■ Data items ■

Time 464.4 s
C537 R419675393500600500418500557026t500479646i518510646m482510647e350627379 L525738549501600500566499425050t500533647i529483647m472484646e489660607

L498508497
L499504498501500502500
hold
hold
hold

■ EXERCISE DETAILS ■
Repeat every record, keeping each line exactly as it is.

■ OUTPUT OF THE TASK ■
Time 464.4 s
C537 R419675393500600500418500557026t500479646i518510646m482510647e350627379 L525738549501600500566499425050t500533647i529483647m472484646e489660607

L498508497
L499504498501500502500
hold
hold
hold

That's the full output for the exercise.